当初与我也是清白身,亏得我还信了,如今叫人提醒,才晓得那才不是什么元红,不过是些许鸡血罢了。”
然后走朝琼娘,就要动手抽她。
不过让明玥给拦住了,“直接送衙门里便是。”
听到要把自己送衙门,琼娘到底是害怕,如今那姓朱的也不在,她没个依靠,怕这些个罪全撇到自己身上来,那可是要砍头的,于是慌了神连朝明玥求道:“夫人饶我,我也没得选择,我若是不替他们做事,他们便要我的命,何况这些个银子,我也没得半分。”
都在那些人的手里。
其实这个时候宋胡子还是不信自己被骗的,哪料想这琼娘如此没胆,一下就道了出来,他顿时就泄了气。
可回头一想又十分不甘心,觉得琼娘是被明玥他们恐吓的,“你莫要被他们吓到,我会替你做主!”
琼娘见宋胡子还在为自己着想,心头又软起来,哭道:“胡子哥,这些人里,唯独你对我最好,我是真想和你过下去的,可是入了这一行,哪里有什么回头的路?我对不住你!”
随后哭起来。
但还没放弃希望,继续朝明玥求道:“里面像是我这样替他们行骗的有五个姑娘,去年被人打死了一个,眼下他们觉得胡子哥好骗,所以带着别的姑娘去了吴州,您若是愿意饶我,我可将他们都骗过来,只求您菩萨心肠,给我一条生路。”
说罢,就要朝明玥不停地磕头。
八角这个时候已经没挟制她了,但还是盯得紧紧的,至于那个本以琼娘马首是瞻的贝儿早就被这些个错综复杂的事儿吓得失了魂,呆若木鸡地站在树下捂着小嘴,一句话也说不上来。
眼下见着琼娘哭哭啼啼朝明玥求情,还交代了团伙在吴州,方反映过来,被被当做同伙,连忙撇清关系,“我与她可没有什么关系,是牙行里正经出来的。
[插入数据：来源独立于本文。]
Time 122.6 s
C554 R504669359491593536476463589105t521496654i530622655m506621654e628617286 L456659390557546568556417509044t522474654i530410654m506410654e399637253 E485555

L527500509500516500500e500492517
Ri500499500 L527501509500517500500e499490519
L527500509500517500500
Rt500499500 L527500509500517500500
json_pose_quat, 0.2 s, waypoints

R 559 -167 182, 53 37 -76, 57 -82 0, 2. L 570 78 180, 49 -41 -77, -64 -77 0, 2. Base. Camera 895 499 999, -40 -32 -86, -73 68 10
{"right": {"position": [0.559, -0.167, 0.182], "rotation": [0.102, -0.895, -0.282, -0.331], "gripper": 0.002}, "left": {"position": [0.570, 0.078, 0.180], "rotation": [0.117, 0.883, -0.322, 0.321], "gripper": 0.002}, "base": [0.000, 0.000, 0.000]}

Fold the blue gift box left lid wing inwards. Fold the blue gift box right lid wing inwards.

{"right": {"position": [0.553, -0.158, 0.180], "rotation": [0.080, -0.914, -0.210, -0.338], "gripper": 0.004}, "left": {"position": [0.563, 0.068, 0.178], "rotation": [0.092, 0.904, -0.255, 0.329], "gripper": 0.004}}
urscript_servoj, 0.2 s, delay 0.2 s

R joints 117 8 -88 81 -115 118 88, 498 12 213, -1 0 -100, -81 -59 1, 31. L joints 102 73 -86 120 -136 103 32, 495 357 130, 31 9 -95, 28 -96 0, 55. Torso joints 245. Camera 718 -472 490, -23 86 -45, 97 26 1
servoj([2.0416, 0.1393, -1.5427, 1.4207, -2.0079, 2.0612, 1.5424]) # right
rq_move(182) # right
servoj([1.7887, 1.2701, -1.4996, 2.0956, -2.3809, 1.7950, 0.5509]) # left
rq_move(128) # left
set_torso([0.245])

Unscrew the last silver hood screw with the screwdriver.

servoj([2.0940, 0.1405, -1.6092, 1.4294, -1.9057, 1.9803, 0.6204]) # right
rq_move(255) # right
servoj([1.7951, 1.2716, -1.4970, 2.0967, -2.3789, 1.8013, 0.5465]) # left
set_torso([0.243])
”
一面还要宋胡子拿出契约来给她作证。
宋胡子这才像是从那失魂落魄中反应过来,看着哭得一塌糊涂的琼娘,却只关心一个问题,“如此,你果然是没有身孕?”
琼娘却不敢看他,只哭着摇头。
于是宋胡子彻底没了精神,倒在了地上。
这一场闹剧,最终以琼娘被送衙门,几位郎中与何德祥作为证人,宋嫂嫂为被告为结束。
至于案子,得延期审,不过这当头,正好等琼娘将那姓朱的一行人骗回澜州来。
铺子这一头,因宋胡子拿给琼娘的钱财,因那姓朱的一行人没在,所以都给追回来了,明玥这里则拿出沈煜的亲笔信,给宋胡子结了一笔情义钱,将他家后院和铺子砌砖隔开。
铺子是租给了沈煜的,租金已经付了三年,他是没多余的银子毁约,所以只能如此。
至于铺子里沈老爹年纪大了,眼睛也不大好,自然不可能去做这掌柜的,明玥作为女人就更不方便,最后是沈老爹拿主意,推荐了那孙少卿。